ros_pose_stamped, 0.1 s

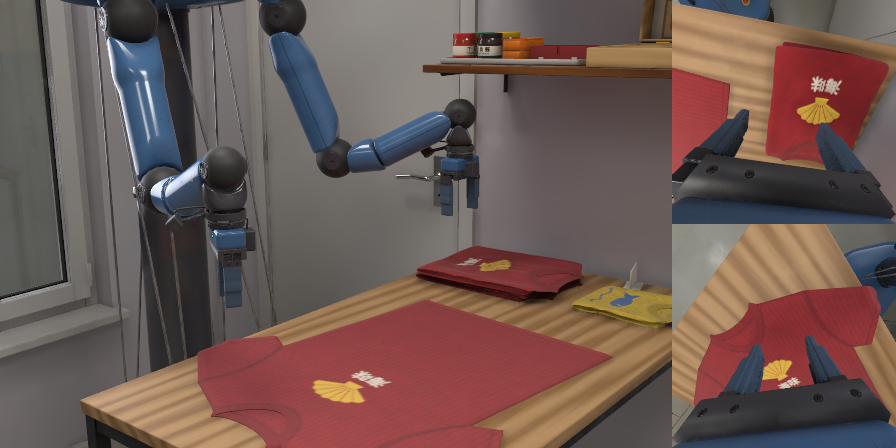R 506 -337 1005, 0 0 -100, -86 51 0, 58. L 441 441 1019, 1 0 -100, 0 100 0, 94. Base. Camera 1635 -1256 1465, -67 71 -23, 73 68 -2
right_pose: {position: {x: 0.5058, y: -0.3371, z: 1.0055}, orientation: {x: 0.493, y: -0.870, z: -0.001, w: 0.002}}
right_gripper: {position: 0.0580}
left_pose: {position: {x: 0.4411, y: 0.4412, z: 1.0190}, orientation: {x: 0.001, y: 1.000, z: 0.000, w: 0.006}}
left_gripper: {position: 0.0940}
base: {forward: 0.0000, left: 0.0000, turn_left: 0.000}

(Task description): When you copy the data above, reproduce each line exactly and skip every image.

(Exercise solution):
ros_pose_stamped, 0.1 s

R 506 -337 1005, 0 0 -100, -86 51 0, 58. L 441 441 1019, 1 0 -100, 0 100 0, 94. Base. Camera 1635 -1256 1465, -67 71 -23, 73 68 -2
right_pose: {position: {x: 0.5058, y: -0.3371, z: 1.0055}, orientation: {x: 0.493, y: -0.870, z: -0.001, w: 0.002}}
right_gripper: {position: 0.0580}
left_pose: {position: {x: 0.4411, y: 0.4412, z: 1.0190}, orientation: {x: 0.001, y: 1.000, z: 0.000, w: 0.006}}
left_gripper: {position: 0.0940}
base: {forward: 0.0000, left: 0.0000, turn_left: 0.000}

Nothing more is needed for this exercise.